Biological controlBiological control can be effective through the pressure exerted by various animal groups on the vegetation. The following methods can be used (Van Rooyen 2002) : · Browsers: This includes wild browser and domestic ones such as goats. The type of browse must be acceptable for the animal and occur at a suitable height. It has ecological and economic advantages because more of the natural resources are utilised and an income is provided. · Insects: Insect control of especially exotic invaders is a promising approach to plant control. Insects have been used successfully against plants such as the prickly pear, jointed cactus and the Australian species of the genus Acacia. Effective bio control agents cause a gradual thinning of dense stands of invading alien plants, which allows the natural vegetation to return as part of the natural process.
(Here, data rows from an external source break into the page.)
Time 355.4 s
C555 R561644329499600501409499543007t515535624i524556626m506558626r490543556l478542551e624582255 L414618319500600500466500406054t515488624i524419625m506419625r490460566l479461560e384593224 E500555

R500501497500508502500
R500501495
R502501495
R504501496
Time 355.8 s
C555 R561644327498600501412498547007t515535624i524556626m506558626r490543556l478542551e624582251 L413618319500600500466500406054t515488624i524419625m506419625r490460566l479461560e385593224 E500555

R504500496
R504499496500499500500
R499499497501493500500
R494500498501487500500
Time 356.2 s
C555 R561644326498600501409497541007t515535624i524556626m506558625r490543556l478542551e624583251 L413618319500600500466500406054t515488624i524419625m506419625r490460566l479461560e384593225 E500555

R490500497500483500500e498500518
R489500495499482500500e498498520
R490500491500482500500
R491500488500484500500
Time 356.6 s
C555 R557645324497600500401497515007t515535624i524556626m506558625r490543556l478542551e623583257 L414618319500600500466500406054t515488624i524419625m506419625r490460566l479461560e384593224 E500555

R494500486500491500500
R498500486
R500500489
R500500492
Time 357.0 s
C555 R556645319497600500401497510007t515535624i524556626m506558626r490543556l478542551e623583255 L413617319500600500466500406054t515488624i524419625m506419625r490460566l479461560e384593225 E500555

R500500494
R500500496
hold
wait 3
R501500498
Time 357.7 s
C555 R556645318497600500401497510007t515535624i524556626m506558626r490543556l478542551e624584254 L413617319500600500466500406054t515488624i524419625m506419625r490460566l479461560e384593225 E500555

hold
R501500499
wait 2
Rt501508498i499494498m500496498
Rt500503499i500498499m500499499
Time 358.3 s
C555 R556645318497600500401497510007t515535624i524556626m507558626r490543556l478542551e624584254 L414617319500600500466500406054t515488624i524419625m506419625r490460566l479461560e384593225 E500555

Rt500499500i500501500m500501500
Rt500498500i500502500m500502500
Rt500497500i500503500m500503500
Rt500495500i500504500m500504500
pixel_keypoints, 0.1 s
RECOMMENDATIONS FOR HIGHLANDS WILDERNIS GAME RANCH
Management units 1, 2, 3, 4, and 5 have a trees density of 764, 1183, 1237, 1195, and 995 per ha, respectively. The potential for bush encroachment in management unit 3 is high, especially in the mountainous areas. The mountain areas need to be managed carefully in order to prevent bush encroachment. The average density in management unit 3 is high with 1237 trees density per hectare. This area should be monitored by fixed-point photography in order to establish whether tree density is increasing over time. Management unit 3 is characterised by vast tree species of red bush willow Combretum apicutatum, velvet bush willow Combretum molle and common hook-thorn Acacia caffra. Even though red bush willow Combretum apicutatum and velvet bush willow Combretum molle are good fodder species for most game species, bush encroachment is detrimental to the ecosystem. A secondary effect of encroached areas could be soil erosion, especially encroached areas along drainage lines and against the slopes, since these areas soil surface is bare with no vegetation to stabilise the soil.